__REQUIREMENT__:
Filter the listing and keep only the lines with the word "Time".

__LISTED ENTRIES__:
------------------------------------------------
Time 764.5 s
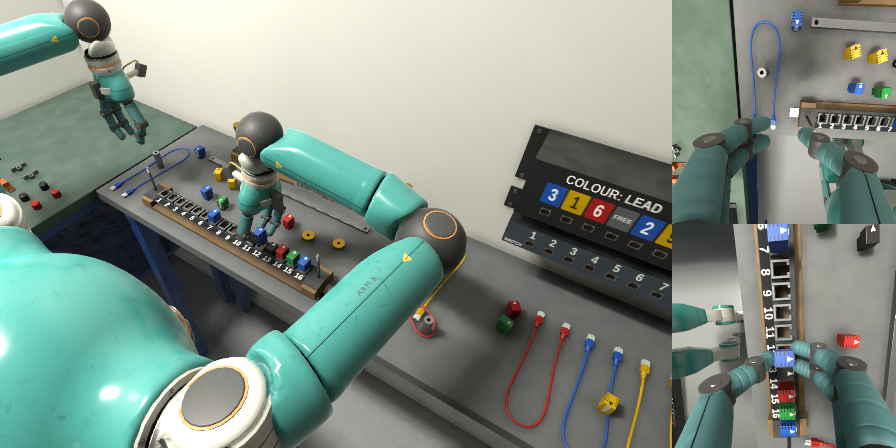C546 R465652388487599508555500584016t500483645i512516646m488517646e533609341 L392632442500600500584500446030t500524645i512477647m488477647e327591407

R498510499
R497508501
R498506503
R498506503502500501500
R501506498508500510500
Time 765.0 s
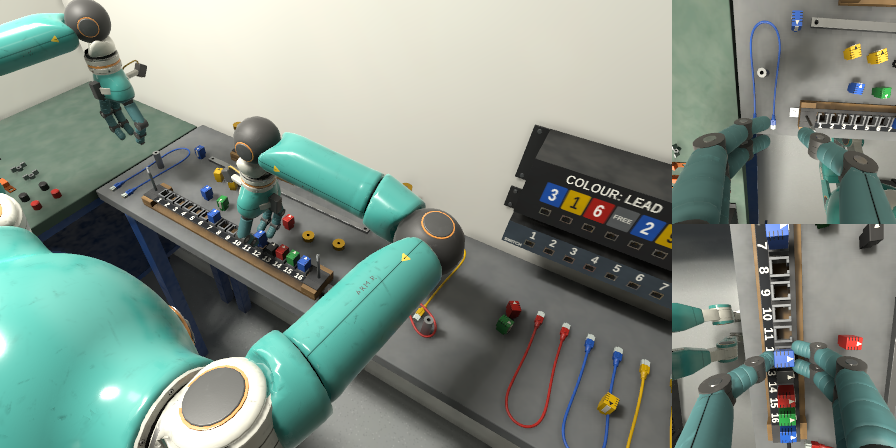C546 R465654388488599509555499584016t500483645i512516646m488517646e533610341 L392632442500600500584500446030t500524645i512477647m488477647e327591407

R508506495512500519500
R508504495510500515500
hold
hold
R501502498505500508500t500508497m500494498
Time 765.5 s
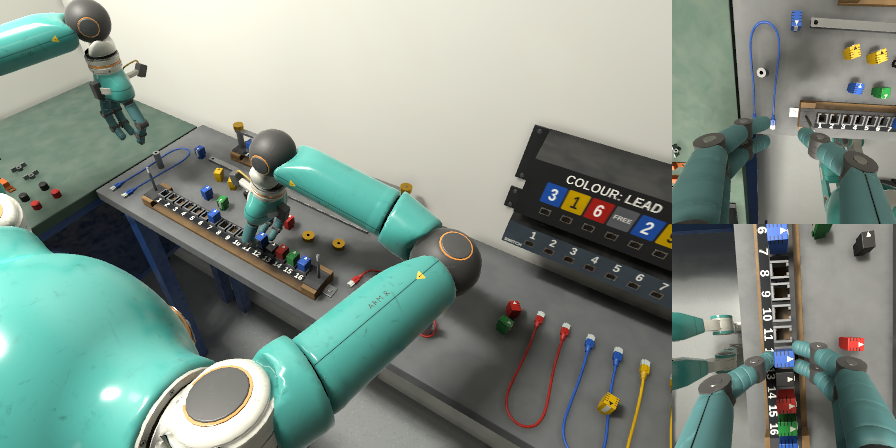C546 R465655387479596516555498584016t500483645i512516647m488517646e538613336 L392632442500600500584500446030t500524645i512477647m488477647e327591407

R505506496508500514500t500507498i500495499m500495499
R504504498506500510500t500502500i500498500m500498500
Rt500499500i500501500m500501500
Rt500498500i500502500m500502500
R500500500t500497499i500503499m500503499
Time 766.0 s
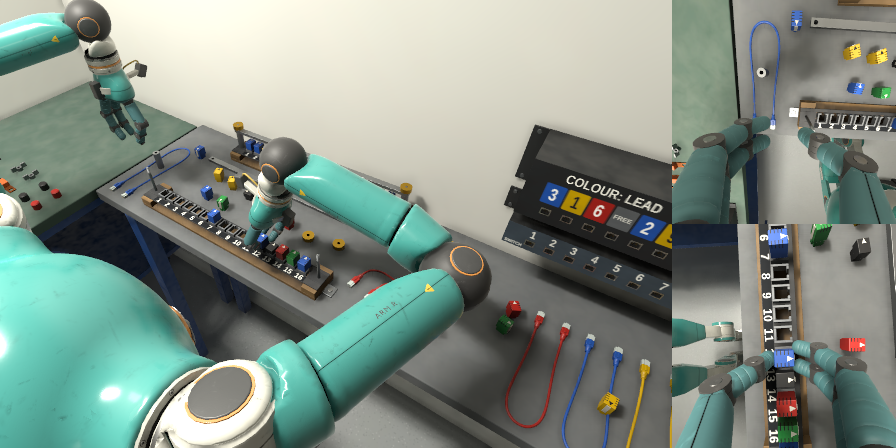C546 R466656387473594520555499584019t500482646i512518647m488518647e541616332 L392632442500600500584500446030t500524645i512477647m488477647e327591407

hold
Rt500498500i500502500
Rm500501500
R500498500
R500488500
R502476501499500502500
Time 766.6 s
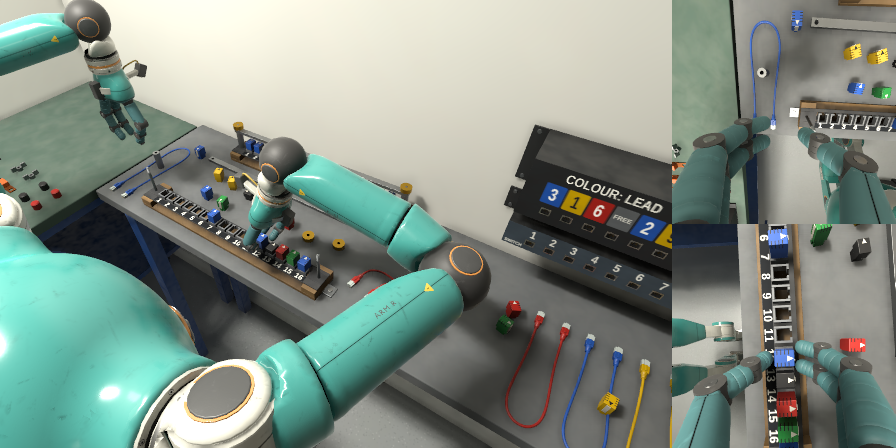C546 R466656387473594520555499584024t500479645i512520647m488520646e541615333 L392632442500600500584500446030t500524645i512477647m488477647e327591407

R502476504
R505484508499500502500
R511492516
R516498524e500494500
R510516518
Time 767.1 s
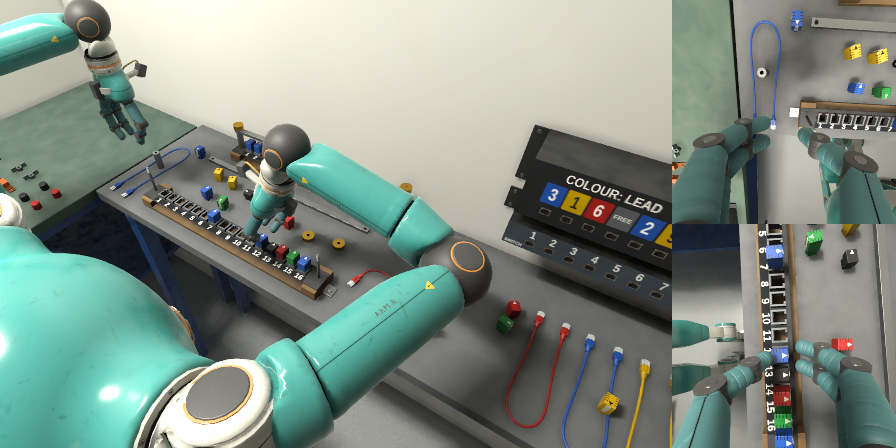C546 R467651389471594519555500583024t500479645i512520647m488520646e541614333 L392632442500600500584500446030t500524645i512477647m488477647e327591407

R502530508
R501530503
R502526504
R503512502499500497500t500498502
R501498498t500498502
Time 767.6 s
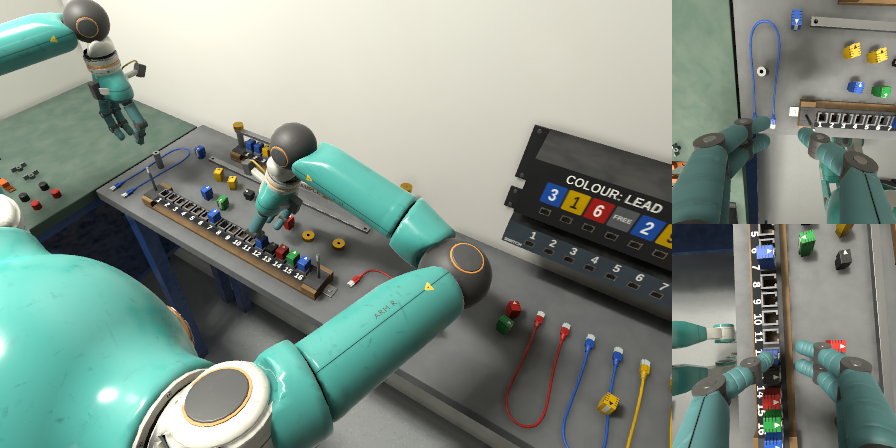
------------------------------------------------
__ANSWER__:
Time 764.5 s
Time 765.0 s
Time 765.5 s
Time 766.0 s
Time 766.6 s
Time 767.1 s
Time 767.6 s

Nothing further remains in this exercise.